Só o fato de Ciro ter nos colocado a pensar sobre alternativas econômicas e sobre projetos de nacionais de desenvolvimento, ele já cumpriu seu papel histórico como político e como intelectual, porque era fosse esse fulgor provocativo que nos faltava.

Ciro, entretanto, não foi capaz de perceber a dimensão e a amplitude dos efeitos destrutivos e corrosivos do bolsonarismo na economia e na sociedade nacionais, e, portanto, na política, que fez do atual presidente, ele que sempre se diz “patriota” e jamais “nacionalista”, o maior adversário de uma nação sob o risco da desagregação completa, porque é isso que está em curso. Sob hipótese alguma, devemos repetir o erro de 2018 e subestimar o bolsonarismo, hoje com uma base social mais ampla, mais organizada e muito mais enraizada. Foi essa realidade,percebida desde o começo por Lula, que passou a exigir uma estratégia de frente ampla para salvar o que ainda resta de país do entreguismo reacionário de uma extrema-direita aventureira, antinacional e antipovo. Ciro em parte sabia que a volta de Lula à política, de novo elegível, de novo candidato, seria um desaguadouro para onde confluiriam todas as forças preocupadas não apenas em salvar a democracia brasileira, mas o que nos resta de nação.

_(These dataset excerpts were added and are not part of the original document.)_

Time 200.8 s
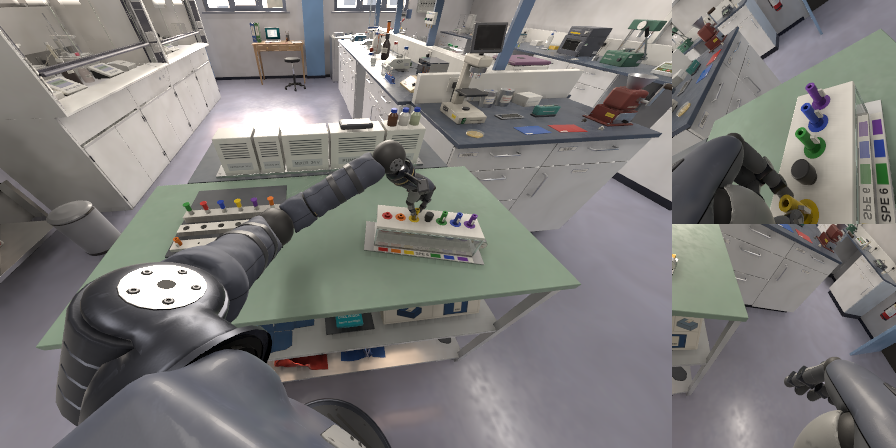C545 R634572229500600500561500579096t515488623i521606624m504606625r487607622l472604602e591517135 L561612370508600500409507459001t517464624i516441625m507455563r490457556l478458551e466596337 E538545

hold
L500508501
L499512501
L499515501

A alternativa Ciro Gomes deixou de ser viável, portanto, como polo de aglutinação para enfrentar o bolsonarismo. Com Lula, Ciro Gomes ficou de novo, e ainda mais, isolado à esquerda; com seu programa anti-neoliberal, sem espaço para qualquer diálogo com direita tradicional.

Numa conjuntura nacional e mundial marcada por impasses civilizatórios e geopolíticos, de uma transição de hegemonia que não sabemos aonde vai dar, como a atual, devemos saudar que tenhamos uma liderança nacional e popular, com a dimensão internacional de Lula, sobretudo na América Latina, para liderar, em bases mínimas, o esforço de reunificar o país. Entre os países que vivem impasses como o Brasil, nenhum tem a fortuna de possuir alguém com o impressionante vínculo que Lula ainda mantém com os muito pobres, com os trabalhadores assalariados, com inserção na classe média progressista dos grandes centros, com os setores organizados, com capacidade de diálogo com partidos e lideranças de um lado ao outro do nosso espectro político e ideológico do país.

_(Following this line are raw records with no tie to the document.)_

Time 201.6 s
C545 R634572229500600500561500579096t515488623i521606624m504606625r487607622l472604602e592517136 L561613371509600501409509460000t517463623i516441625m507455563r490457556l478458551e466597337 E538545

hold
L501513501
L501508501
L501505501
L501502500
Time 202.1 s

Tudo isso se conformou numa conjuntura que inviabilizou as possibilidades de crescimento de Ciro Gomes para além do contingente de milhões de brasileiros que ele conseguiu, praticamente sozinho, juntar sobre sua influência. Sem inserção real, isto é, sem possibilidades de vitória na eleição, o desafio que restou a Ciro é não sair menor do que entrou na campanha presidencial de 2022, o que será, caso se confirme esse prognóstico, uma tragédia, não para Ciro, mas para o que ele passou a representar para o pensamento de esquerda no Brasil, para a generosidade do discurso em defesa da nação, que é a marca que ele vai deixar para as atuais e as futuras gerações.

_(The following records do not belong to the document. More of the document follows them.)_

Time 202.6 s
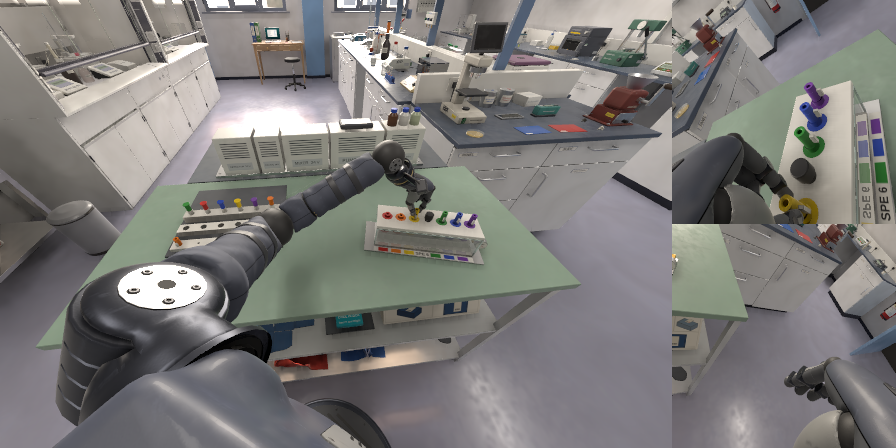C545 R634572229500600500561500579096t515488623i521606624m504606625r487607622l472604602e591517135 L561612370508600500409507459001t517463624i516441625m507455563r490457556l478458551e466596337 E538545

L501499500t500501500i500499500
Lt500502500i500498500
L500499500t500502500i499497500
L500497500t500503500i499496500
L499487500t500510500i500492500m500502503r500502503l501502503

Se Ciro Gomes for capaz de deixar as divergências de lado, retirar sua candidatura e anunciar o apoio a Lula em um momento tão grave para a história do país, isso certamente o tornaria ainda maior do que ele se tornou, sem que isso represente uma adesão ao que ele critica. Por fim, caso Ciro Gomes seja capaz de colocar acima do seu legítimo projeto de governar o país, a necessidade histórica para a nação, que é derrotar o bolsonarismo, ele continuará mais imprescindível do que nunca ao país e ao debate público. E mais gente estará aberta a escutar o que ele tem a dizer para salvar o país do desastre.

Gostaria muito de anunciar essa mudança de voto ao lado de Ciro Gomes, mas acredito que não há mais tempo a perder: AGORA É LULA!

Publicado por Flavio Lucio Vieira

Professor do Departamento de História da UFPB, doutor em Sociologia.